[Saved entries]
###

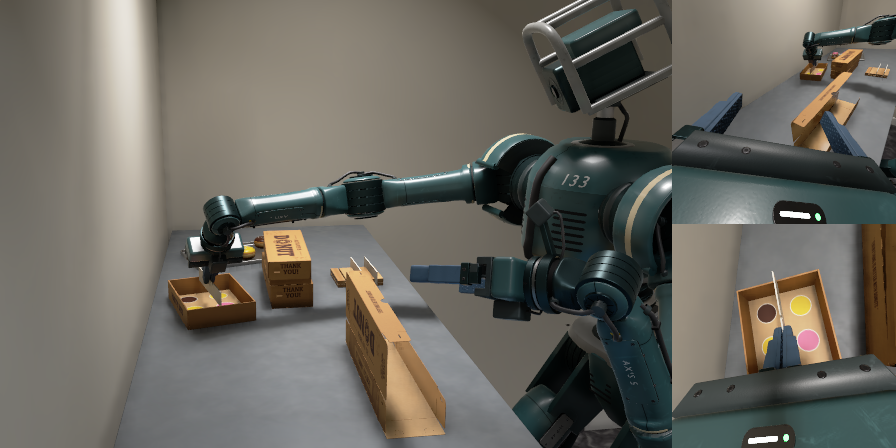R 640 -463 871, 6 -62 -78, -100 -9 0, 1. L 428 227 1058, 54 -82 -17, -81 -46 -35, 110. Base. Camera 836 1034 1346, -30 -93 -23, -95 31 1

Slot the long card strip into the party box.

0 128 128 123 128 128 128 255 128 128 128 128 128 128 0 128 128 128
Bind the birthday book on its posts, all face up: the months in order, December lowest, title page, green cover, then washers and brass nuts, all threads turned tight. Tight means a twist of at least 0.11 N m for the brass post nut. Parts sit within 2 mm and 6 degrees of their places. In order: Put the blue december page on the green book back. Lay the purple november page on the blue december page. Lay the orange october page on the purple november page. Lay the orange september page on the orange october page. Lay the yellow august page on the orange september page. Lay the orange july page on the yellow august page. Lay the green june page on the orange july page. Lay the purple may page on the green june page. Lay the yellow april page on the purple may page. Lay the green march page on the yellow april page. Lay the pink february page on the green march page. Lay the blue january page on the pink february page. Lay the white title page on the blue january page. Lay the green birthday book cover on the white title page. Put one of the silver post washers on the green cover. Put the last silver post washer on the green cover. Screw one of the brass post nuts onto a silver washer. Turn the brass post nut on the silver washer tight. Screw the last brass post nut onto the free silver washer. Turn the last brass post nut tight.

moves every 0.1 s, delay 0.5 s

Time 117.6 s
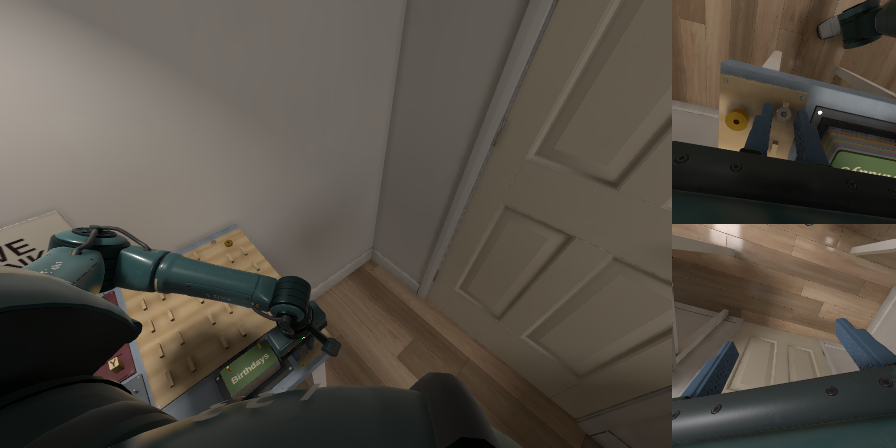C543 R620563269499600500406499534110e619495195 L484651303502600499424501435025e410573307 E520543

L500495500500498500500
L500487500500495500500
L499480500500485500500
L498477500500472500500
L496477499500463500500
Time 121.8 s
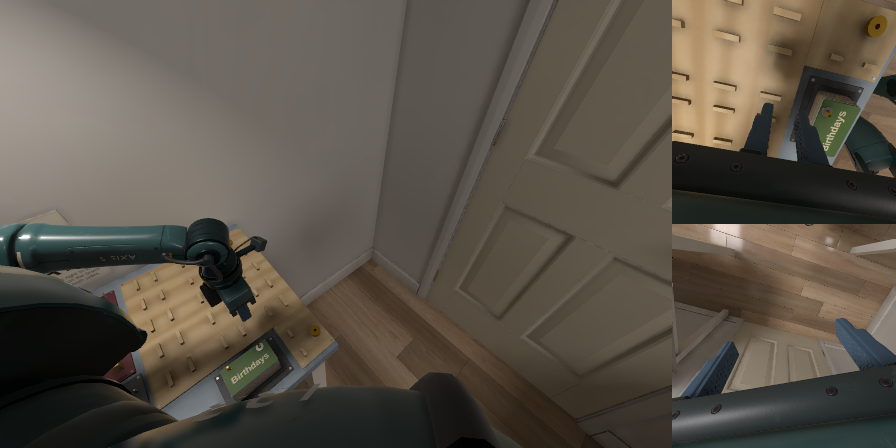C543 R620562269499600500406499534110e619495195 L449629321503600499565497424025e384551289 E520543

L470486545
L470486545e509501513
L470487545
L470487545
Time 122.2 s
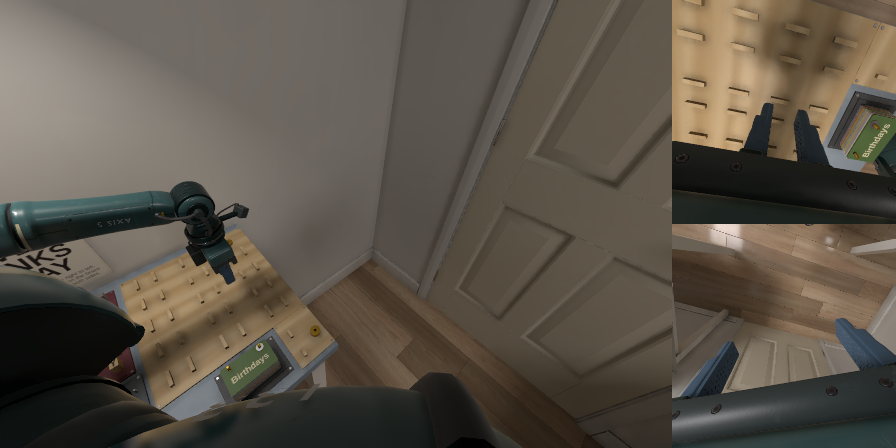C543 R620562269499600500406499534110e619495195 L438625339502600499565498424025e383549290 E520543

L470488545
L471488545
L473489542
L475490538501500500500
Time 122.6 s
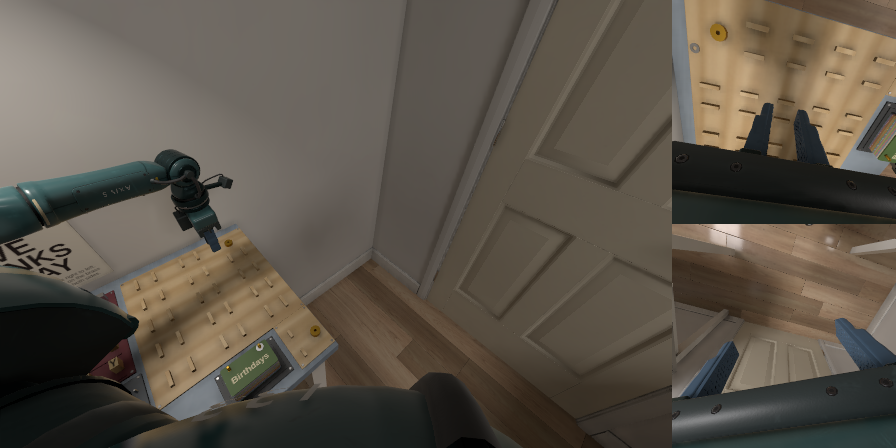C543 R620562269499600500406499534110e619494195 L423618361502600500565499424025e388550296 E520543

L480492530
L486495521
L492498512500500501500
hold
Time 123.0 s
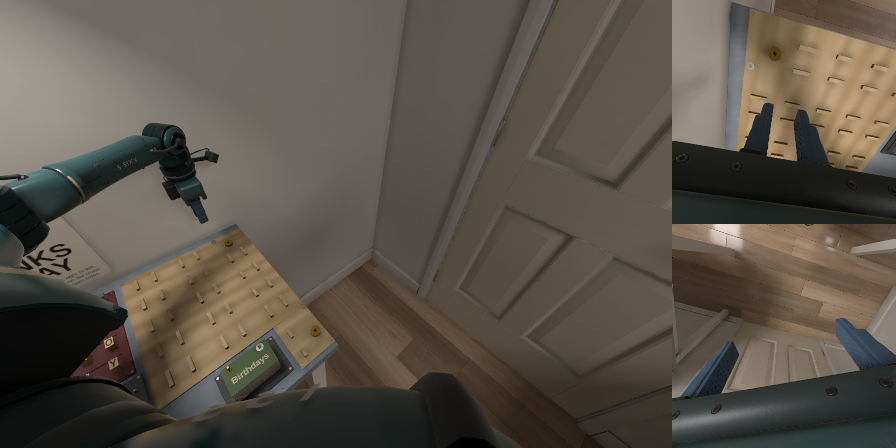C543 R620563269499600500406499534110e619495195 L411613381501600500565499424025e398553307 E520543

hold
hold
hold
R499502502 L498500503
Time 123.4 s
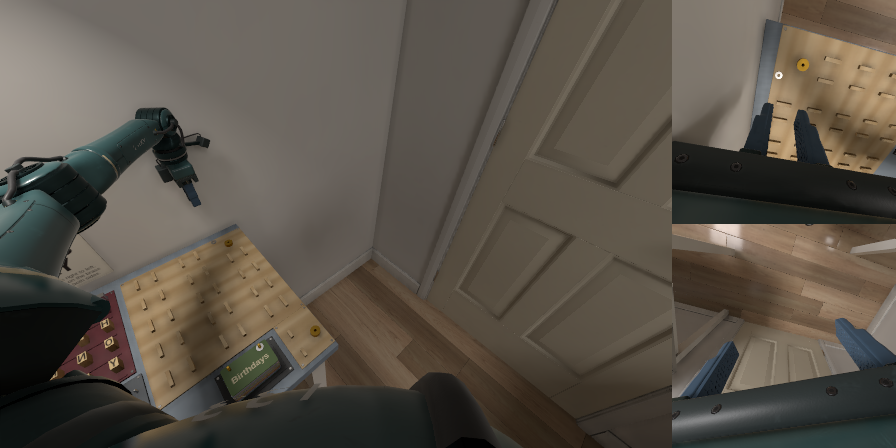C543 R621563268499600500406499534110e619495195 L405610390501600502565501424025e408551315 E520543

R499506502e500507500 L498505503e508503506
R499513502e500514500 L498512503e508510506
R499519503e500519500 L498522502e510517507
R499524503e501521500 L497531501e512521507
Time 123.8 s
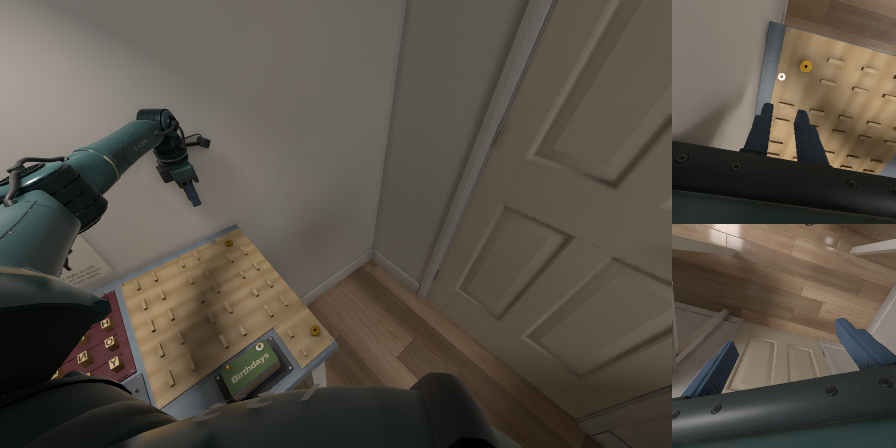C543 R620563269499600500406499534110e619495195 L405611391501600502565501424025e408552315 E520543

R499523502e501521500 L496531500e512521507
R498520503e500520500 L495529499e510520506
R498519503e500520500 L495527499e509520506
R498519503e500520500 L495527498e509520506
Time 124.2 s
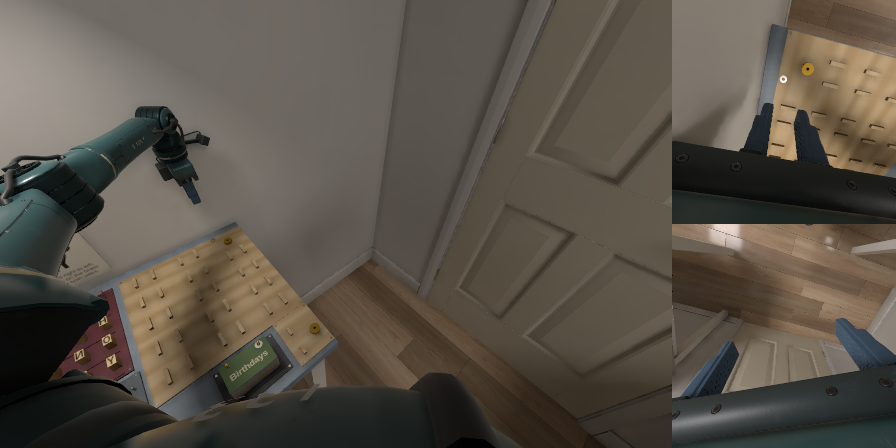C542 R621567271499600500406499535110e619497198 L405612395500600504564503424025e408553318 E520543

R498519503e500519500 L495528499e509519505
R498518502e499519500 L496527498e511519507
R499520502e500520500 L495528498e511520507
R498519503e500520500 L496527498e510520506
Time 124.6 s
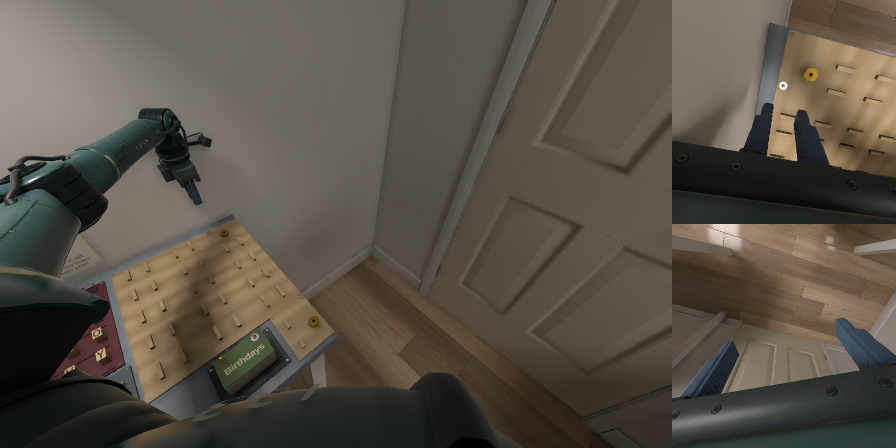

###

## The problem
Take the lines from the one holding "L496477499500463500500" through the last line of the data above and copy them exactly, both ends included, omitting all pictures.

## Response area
L496477499500463500500
Time 121.8 s
C543 R620562269499600500406499534110e619495195 L449629321503600499565497424025e384551289 E520543

L470486545
L470486545e509501513
L470487545
L470487545
Time 122.2 s
C543 R620562269499600500406499534110e619495195 L438625339502600499565498424025e383549290 E520543

L470488545
L471488545
L473489542
L475490538501500500500
Time 122.6 s
C543 R620562269499600500406499534110e619494195 L423618361502600500565499424025e388550296 E520543

L480492530
L486495521
L492498512500500501500
hold
Time 123.0 s
C543 R620563269499600500406499534110e619495195 L411613381501600500565499424025e398553307 E520543

hold
hold
hold
R499502502 L498500503
Time 123.4 s
C543 R621563268499600500406499534110e619495195 L405610390501600502565501424025e408551315 E520543

R499506502e500507500 L498505503e508503506
R499513502e500514500 L498512503e508510506
R499519503e500519500 L498522502e510517507
R499524503e501521500 L497531501e512521507
Time 123.8 s
C543 R620563269499600500406499534110e619495195 L405611391501600502565501424025e408552315 E520543

R499523502e501521500 L496531500e512521507
R498520503e500520500 L495529499e510520506
R498519503e500520500 L495527499e509520506
R498519503e500520500 L495527498e509520506
Time 124.2 s
C542 R621567271499600500406499535110e619497198 L405612395500600504564503424025e408553318 E520543

R498519503e500519500 L495528499e509519505
R498518502e499519500 L496527498e511519507
R499520502e500520500 L495528498e511520507
R498519503e500520500 L496527498e510520506
Time 124.6 s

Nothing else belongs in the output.